Argentina has been gripped by reports of alleged corruption under the previous Kirchner administrations. The extent and scale of the allegations made and the number of prominent businessmen who have sought plea bargains have surprised even the most cynical commentators.

The scandal started in August with La Nacion’s publication of eight notebooks kept by Oscar Centeno, a driver for Roberto Baratta, deputy Minister for Planning and Public Works under the Kirchners (and a close adviser to both Nestor and Cristina). These notebooks meticulously recorded the journeys to prominent businessmen and the amounts received from them in cash between 2005 and 2015.

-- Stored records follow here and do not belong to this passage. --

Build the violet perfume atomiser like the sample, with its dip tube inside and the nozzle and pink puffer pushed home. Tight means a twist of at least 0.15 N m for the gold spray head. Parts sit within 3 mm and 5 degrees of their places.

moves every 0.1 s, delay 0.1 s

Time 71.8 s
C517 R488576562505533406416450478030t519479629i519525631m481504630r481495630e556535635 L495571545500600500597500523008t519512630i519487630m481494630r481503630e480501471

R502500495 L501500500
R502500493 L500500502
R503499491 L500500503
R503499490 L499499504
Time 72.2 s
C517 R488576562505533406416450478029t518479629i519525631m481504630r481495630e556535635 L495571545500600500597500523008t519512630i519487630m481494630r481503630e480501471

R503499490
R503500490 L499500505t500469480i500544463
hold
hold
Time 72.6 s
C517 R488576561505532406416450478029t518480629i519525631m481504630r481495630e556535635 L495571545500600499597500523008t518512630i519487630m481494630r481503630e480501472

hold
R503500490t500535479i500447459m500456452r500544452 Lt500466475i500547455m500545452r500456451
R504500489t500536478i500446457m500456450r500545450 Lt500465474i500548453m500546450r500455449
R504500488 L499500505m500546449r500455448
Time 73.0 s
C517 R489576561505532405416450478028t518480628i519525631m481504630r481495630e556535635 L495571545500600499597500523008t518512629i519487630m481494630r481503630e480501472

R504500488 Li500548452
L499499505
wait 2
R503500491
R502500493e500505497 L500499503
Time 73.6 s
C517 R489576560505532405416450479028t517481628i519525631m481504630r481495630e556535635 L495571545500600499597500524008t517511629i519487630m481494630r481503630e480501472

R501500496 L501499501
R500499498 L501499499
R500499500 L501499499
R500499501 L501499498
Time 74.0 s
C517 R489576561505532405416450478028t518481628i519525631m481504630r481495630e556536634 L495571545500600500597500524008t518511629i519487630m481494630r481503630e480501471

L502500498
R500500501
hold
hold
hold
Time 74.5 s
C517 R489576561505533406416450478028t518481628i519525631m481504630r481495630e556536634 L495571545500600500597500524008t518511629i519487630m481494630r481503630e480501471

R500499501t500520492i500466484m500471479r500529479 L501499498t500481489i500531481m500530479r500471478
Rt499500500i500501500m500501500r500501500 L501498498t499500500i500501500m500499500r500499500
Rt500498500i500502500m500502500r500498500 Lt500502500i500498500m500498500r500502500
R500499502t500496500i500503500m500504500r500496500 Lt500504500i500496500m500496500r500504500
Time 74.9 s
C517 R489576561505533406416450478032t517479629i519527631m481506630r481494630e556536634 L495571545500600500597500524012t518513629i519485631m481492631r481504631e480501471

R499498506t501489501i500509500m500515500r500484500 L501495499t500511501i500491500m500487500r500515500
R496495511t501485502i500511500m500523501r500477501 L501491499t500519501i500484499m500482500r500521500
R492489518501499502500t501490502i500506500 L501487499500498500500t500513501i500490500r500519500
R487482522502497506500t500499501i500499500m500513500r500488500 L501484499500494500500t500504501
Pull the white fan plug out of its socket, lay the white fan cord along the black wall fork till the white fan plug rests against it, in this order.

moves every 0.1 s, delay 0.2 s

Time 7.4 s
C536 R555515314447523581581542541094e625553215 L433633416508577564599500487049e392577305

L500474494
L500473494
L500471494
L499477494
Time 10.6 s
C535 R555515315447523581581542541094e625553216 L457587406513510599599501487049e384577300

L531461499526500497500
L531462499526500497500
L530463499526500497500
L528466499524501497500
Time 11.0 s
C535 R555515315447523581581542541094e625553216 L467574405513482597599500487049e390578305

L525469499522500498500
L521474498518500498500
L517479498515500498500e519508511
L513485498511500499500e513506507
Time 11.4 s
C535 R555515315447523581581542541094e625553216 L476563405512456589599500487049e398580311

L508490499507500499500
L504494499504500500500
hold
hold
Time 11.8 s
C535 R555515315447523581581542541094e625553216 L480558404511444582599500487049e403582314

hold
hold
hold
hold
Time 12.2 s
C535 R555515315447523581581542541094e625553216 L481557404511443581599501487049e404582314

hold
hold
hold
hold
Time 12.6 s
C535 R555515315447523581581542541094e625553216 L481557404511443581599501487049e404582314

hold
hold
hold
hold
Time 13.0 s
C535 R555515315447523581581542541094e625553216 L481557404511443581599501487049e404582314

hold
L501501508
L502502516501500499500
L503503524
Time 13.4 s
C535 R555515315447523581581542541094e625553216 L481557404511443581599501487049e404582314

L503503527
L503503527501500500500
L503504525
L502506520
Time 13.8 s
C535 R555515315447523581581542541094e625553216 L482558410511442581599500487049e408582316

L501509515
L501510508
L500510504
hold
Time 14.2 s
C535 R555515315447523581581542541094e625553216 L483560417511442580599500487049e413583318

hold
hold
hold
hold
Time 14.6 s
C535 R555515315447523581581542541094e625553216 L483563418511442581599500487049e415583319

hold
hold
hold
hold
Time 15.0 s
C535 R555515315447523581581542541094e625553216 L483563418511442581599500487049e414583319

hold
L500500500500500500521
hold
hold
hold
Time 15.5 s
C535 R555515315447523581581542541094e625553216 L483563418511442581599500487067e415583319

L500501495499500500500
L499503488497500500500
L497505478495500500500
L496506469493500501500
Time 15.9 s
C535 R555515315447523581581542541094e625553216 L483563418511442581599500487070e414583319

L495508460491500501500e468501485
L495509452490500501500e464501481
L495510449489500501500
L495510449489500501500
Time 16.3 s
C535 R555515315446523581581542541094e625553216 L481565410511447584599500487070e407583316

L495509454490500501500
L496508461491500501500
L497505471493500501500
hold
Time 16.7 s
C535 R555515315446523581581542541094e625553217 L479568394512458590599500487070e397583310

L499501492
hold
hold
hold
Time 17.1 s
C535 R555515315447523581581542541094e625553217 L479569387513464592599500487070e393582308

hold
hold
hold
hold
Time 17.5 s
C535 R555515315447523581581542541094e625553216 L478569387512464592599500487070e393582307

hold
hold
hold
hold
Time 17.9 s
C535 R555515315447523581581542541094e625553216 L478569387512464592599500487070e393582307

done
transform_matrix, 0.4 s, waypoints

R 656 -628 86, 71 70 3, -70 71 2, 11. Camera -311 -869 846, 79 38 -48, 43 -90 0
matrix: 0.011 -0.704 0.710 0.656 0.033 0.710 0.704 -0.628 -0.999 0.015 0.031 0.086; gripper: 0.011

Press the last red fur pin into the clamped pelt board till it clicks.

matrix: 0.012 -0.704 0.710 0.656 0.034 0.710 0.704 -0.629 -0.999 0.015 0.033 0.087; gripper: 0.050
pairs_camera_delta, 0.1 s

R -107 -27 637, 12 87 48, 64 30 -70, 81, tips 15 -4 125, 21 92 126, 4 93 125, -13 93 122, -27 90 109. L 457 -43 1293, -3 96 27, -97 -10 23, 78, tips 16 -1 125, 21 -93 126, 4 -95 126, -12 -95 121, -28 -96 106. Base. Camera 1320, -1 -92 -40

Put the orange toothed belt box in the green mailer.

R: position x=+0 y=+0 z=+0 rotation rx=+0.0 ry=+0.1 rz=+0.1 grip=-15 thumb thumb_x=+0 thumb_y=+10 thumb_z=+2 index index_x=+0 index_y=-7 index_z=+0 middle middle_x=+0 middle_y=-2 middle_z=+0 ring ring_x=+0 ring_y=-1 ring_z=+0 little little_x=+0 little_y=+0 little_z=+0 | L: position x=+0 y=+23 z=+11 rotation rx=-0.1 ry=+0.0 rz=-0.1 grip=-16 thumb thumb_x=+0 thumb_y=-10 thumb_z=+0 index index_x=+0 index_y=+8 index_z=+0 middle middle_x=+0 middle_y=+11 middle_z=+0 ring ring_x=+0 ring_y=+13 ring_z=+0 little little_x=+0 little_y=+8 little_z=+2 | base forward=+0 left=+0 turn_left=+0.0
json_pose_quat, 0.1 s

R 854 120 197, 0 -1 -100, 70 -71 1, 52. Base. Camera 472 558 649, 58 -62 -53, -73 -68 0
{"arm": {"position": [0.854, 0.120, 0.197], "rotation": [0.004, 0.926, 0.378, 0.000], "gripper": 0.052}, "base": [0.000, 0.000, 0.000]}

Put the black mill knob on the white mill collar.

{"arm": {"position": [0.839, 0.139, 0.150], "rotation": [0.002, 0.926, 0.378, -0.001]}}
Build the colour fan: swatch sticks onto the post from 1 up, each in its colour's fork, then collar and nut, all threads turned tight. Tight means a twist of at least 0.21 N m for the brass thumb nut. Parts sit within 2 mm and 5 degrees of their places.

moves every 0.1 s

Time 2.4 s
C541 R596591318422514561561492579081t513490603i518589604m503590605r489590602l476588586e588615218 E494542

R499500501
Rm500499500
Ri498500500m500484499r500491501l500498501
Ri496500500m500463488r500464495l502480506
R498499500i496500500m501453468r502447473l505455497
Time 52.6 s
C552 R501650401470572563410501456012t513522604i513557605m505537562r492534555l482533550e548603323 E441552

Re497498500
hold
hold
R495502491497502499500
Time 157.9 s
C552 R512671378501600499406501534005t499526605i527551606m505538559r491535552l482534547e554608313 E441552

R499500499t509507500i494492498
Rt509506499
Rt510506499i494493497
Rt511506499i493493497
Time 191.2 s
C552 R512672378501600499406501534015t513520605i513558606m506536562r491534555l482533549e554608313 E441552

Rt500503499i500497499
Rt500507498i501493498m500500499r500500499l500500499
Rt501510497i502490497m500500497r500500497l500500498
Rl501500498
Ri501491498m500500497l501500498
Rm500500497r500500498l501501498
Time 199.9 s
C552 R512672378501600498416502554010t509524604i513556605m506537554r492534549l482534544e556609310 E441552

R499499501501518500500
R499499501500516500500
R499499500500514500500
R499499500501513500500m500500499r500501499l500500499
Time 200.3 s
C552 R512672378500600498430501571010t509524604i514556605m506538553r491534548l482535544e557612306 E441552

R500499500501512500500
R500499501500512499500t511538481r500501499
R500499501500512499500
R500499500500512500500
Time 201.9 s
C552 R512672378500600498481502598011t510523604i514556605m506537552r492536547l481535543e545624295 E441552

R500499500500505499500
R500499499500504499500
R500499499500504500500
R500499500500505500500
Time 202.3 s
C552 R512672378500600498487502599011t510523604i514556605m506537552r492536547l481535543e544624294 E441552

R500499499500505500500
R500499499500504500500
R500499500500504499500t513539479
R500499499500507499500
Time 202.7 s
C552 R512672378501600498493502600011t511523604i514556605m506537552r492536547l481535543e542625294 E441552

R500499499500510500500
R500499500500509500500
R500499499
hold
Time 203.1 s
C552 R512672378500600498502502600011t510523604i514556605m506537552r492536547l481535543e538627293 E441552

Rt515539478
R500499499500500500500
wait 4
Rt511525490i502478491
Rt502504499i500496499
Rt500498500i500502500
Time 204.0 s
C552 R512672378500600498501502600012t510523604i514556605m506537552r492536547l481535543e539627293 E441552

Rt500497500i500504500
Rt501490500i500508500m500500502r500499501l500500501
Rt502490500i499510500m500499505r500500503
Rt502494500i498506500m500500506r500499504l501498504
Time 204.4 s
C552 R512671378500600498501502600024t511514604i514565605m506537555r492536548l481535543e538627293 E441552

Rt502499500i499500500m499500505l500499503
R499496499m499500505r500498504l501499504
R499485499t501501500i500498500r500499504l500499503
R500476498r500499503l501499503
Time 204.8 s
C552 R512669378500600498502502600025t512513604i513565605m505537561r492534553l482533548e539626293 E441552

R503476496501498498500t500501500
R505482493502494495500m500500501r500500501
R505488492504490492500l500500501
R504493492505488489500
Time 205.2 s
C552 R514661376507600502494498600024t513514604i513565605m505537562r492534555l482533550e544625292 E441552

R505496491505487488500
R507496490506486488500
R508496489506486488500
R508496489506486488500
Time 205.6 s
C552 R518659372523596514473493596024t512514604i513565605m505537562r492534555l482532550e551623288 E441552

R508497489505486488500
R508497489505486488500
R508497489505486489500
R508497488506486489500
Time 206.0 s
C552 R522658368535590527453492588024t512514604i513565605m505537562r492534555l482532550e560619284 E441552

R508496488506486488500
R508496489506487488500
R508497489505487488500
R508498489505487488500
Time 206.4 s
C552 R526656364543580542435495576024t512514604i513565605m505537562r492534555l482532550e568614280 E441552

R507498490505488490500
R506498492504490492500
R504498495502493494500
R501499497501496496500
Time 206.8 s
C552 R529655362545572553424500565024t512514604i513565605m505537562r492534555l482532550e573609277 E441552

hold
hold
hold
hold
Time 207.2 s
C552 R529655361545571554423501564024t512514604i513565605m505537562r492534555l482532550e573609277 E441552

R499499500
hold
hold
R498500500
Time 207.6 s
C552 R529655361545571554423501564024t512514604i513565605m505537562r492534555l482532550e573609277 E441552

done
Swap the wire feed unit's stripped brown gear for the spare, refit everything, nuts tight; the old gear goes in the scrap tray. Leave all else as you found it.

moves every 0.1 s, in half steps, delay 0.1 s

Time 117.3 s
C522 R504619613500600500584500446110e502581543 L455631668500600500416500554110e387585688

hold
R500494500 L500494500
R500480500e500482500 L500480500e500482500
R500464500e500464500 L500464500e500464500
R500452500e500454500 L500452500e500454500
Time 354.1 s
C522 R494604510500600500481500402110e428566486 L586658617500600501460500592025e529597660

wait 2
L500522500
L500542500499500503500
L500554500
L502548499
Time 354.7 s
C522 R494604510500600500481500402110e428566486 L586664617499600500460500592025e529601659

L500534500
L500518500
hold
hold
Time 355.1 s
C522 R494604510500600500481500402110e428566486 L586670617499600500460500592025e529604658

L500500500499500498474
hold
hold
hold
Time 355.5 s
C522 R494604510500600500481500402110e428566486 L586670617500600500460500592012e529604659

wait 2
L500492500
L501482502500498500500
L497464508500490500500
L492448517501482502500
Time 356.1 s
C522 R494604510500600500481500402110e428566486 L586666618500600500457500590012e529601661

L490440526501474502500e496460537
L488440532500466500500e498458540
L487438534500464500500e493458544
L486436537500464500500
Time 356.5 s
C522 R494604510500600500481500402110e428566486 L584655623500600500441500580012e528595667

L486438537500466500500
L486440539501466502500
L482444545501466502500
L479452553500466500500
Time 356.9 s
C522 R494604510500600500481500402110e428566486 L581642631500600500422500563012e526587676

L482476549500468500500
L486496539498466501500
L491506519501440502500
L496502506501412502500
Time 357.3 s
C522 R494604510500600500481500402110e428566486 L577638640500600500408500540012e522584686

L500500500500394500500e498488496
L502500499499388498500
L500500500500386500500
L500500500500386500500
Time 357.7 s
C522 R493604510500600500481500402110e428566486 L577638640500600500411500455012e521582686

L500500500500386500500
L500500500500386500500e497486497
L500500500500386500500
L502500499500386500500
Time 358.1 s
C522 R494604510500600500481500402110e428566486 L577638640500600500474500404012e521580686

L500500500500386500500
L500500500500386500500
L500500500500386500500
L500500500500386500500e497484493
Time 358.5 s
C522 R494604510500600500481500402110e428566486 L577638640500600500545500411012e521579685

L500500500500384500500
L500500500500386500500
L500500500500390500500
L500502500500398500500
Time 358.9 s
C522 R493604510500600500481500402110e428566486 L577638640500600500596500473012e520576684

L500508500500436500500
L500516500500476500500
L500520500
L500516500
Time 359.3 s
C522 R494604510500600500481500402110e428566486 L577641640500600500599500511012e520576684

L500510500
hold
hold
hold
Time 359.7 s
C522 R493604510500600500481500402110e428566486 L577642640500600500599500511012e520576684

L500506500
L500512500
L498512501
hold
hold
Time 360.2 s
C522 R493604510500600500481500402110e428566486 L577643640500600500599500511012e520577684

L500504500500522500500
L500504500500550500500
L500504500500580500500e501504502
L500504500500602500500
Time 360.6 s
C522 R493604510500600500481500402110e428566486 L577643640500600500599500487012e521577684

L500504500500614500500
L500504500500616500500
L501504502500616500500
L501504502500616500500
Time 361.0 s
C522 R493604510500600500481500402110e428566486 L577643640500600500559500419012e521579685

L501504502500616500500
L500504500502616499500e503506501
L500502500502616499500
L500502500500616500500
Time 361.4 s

Investigations are being pursued by Federal Judge, Claudio Bonadio. So far, some 26 people have been arrested: 15 senior businessmen and 2 government officials have sought plea bargains under the 2016 ‘ley de arrepentido’ (law of repentance). One such – Aldo Roggio, head of Metrovia and Urquiza railways – admitted, for example, that he paid 5% of the government subsidies received back to the Kirchners.

Cristina de Kirchner is reportedly implicated in all this. She was summoned to appear before the court in mid-August but declined to answer questions, claiming that the allegations were politically motivated and false. She joined her colleague Senators in allowing her immunity to be lifted sufficiently to permit the search of three of her homes, since she claimed that there was nothing to hide. But she is otherwise protected from prosecution by virtue of her immunity as a Senator – and with a Peronist majority, it is unlikely that the Senate would remove her immunity.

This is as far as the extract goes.